ECLI:NL:HR:2001:AB0506
Hoge Raad
- Cassatie
- R.J.J. Jansen
- G.J. Zuurmond
- A.E. de Moor
- D.G. van Vliet
- P. Lourens
- Rechtspraak.nl
Cassatie over de heffing van omzetbelasting bij invoer en de onttrekking aan douaneregelingen
In deze zaak gaat het om een cassatieberoep van de Staatssecretaris van Financiën tegen een uitspraak van het Gerechtshof te Arnhem. De belanghebbende, een onderneming, was op 27 november 1995 door de Inspecteur uitgenodigd tot betaling van een bedrag aan omzetbelasting. Het bezwaar van de belanghebbende tegen deze uitnodiging werd afgewezen, waarna het Hof de uitspraak van de Inspecteur vernietigde. De Staatssecretaris ging in cassatie tegen deze beslissing van het Hof.

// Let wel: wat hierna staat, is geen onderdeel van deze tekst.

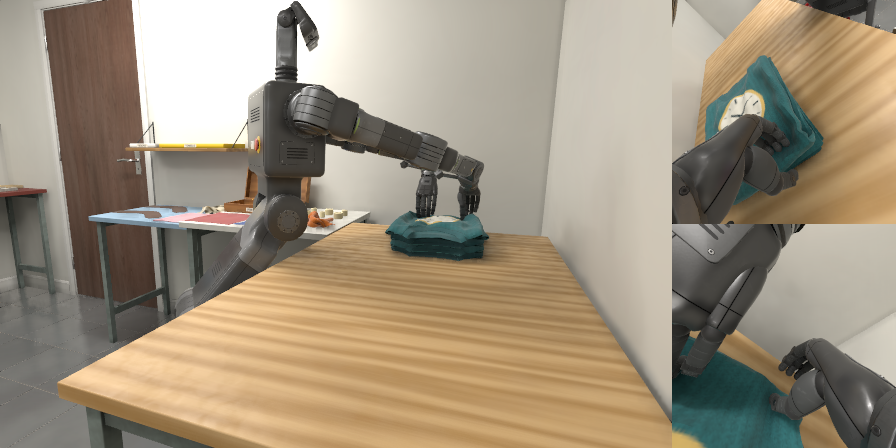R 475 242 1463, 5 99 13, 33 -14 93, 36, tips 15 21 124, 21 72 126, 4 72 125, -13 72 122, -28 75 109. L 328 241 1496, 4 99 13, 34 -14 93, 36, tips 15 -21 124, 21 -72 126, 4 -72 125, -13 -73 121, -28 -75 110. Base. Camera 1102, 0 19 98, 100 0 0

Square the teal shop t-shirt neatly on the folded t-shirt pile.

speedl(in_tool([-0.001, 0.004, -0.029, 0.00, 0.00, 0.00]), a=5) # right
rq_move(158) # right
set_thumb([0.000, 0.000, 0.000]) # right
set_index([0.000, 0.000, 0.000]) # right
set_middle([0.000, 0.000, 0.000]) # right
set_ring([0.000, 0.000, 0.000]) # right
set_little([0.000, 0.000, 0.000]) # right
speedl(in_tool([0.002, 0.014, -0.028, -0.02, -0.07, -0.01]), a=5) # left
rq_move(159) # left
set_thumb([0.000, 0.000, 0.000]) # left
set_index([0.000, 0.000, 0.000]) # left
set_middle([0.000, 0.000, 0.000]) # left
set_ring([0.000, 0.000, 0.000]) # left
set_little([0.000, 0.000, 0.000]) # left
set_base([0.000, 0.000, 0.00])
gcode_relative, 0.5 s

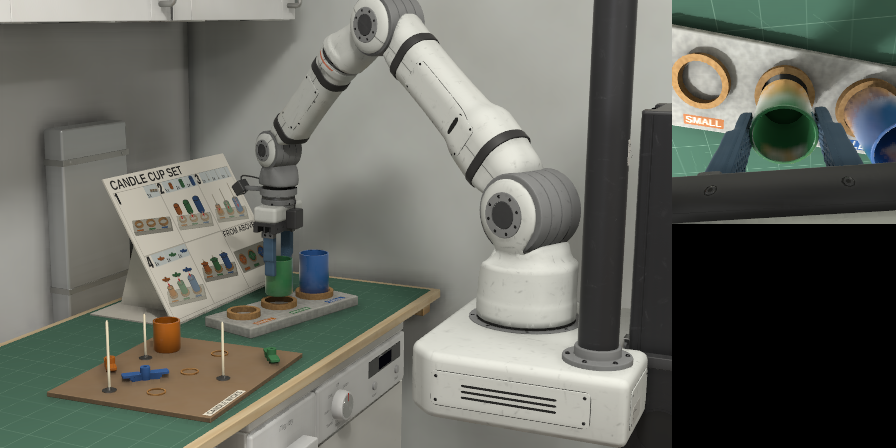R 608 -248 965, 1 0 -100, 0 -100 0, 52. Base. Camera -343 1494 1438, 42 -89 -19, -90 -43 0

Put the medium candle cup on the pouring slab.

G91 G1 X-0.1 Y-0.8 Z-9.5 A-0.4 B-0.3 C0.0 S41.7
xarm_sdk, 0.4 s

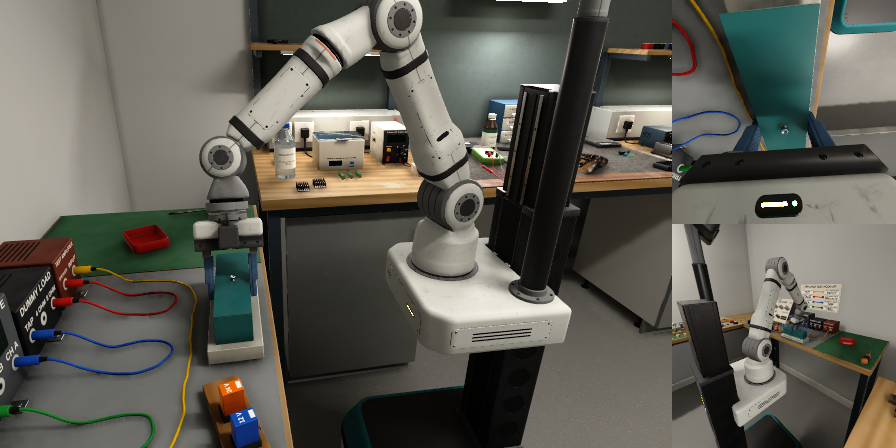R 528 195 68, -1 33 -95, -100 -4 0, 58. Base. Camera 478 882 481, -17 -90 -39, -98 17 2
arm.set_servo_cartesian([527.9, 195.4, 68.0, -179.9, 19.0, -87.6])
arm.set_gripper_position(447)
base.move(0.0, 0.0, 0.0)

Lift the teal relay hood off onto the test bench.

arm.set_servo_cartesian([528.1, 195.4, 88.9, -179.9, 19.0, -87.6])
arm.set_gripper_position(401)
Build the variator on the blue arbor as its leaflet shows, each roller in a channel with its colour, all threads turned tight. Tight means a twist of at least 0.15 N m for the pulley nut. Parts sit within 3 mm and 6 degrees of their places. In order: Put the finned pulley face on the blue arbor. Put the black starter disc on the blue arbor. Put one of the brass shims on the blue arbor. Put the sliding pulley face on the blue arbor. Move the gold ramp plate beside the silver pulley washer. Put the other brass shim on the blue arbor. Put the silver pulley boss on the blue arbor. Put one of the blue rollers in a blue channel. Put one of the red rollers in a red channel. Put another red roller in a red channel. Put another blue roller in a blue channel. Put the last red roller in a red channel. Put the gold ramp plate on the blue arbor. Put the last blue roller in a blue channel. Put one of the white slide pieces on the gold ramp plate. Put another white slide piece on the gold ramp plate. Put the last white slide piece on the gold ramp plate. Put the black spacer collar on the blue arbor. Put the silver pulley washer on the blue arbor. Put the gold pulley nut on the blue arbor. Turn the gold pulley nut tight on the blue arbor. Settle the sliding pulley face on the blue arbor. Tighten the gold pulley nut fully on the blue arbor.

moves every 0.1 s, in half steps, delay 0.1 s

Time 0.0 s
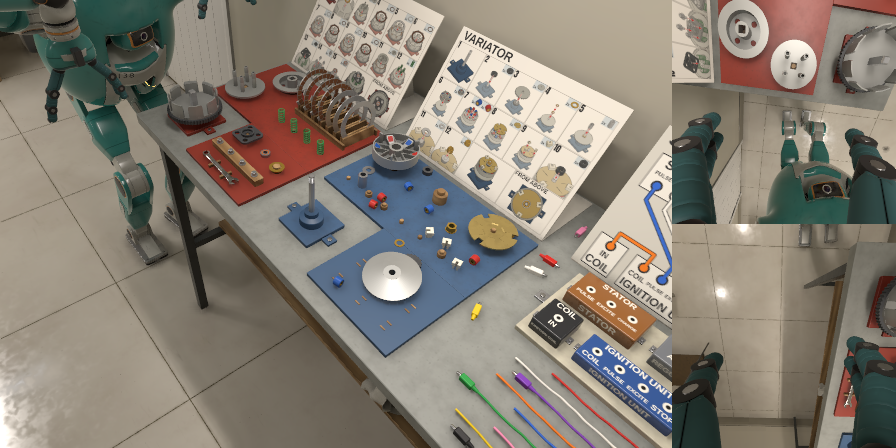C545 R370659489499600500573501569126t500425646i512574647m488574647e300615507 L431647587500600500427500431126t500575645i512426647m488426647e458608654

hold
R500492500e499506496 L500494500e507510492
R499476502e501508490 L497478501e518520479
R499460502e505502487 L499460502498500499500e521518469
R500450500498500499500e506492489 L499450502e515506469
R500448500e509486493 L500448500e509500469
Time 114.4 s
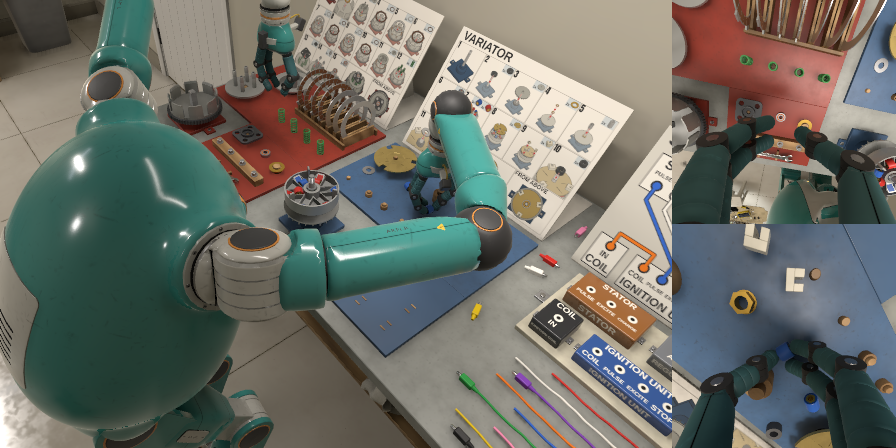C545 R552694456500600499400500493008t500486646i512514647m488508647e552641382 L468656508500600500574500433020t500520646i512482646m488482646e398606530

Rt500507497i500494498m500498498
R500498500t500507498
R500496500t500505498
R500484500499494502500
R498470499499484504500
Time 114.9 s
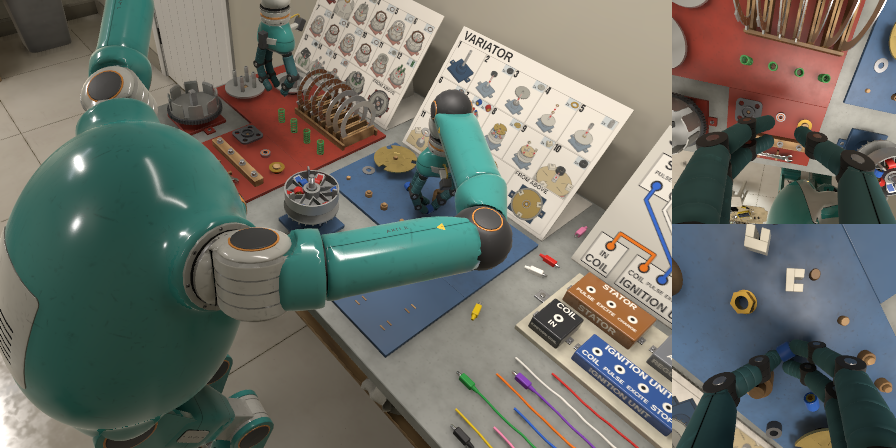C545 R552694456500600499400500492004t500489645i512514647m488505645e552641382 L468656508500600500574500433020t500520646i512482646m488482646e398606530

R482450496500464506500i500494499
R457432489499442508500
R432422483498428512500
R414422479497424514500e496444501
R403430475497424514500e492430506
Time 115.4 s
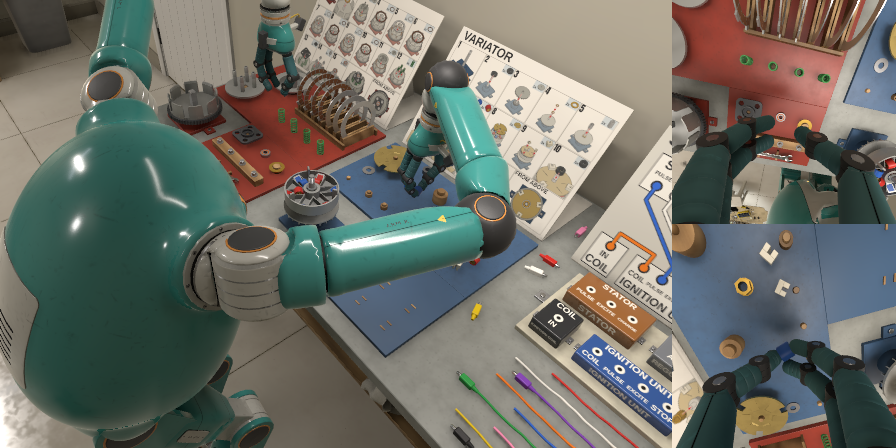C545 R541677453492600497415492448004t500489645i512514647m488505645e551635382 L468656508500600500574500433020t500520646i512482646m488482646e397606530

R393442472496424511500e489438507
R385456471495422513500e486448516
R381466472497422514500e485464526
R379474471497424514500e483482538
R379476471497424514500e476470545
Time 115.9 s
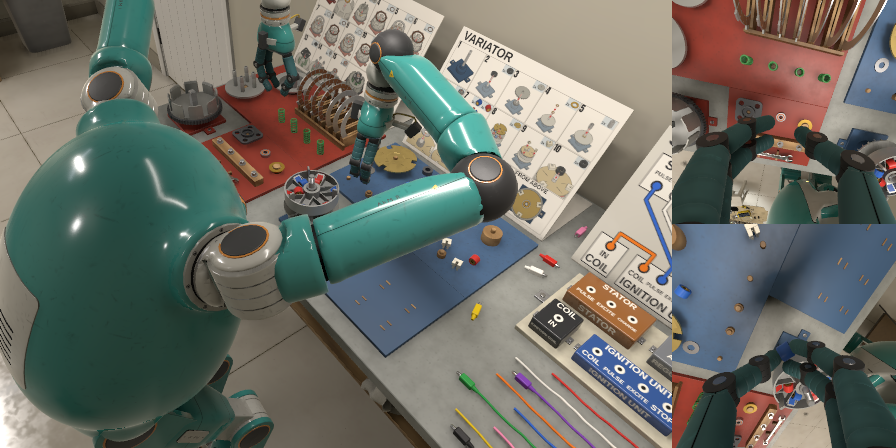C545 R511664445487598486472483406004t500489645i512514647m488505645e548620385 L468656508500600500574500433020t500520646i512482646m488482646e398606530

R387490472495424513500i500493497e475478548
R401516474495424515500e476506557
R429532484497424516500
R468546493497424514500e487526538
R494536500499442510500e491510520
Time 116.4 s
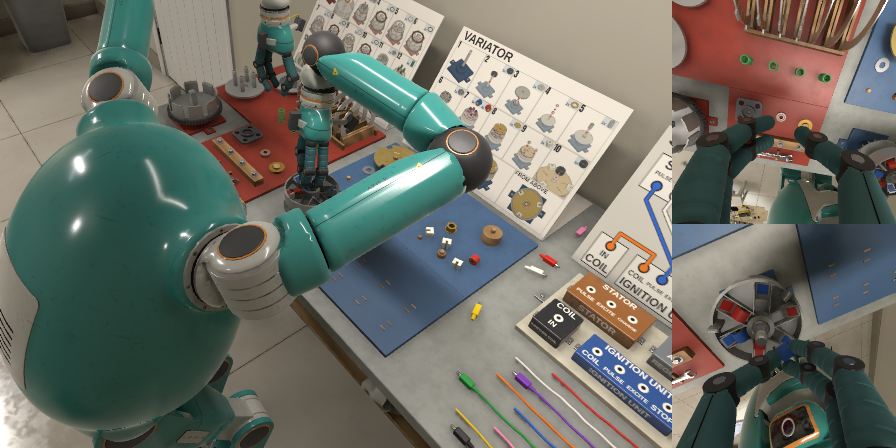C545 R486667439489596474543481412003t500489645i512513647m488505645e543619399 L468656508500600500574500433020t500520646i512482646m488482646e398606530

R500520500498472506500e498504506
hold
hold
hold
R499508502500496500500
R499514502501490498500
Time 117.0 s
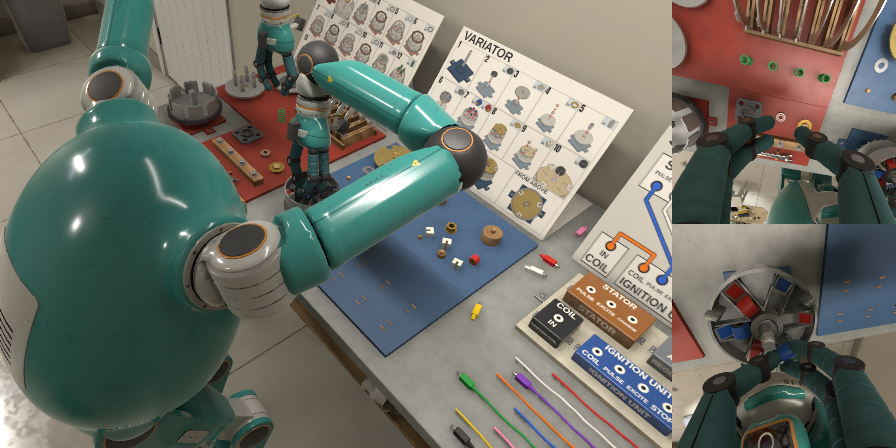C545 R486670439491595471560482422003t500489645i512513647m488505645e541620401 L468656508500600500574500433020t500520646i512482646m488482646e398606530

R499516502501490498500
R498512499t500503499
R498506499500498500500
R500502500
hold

De Hoge Raad heeft vastgesteld dat de belanghebbende op 6 oktober 1994 aangifte heeft gedaan voor extern communautair douanevervoer van melkpoeder, afkomstig uit Oost-Europa. De goederen zijn niet terugontvangen door het kantoor van vertrek, wat leidde tot een mededeling aan de belanghebbende. De Inspecteur heeft vervolgens de uitnodiging tot betaling verzonden. De belanghebbende heeft later laten onderzoeken wat er met de lading was gebeurd, en het bleek dat de melkpoeder was afgehaald en naar Frankrijk was getransporteerd.
De Hoge Raad oordeelt dat het Hof terecht heeft geoordeeld dat er in Nederland geen onttrekking aan de douaneregeling heeft plaatsgevonden. De Hoge Raad wijst erop dat de uitleg van de Inspecteur correct was en dat de argumenten van de Staatssecretaris niet opgingen. De Hoge Raad verklaart het beroep ongegrond en veroordeelt de Staatssecretaris in de proceskosten van de belanghebbende, vastgesteld op ƒ 456,50 voor beroepsmatig verleende rechtsbijstand. Dit arrest is openbaar uitgesproken op 14 maart 2001.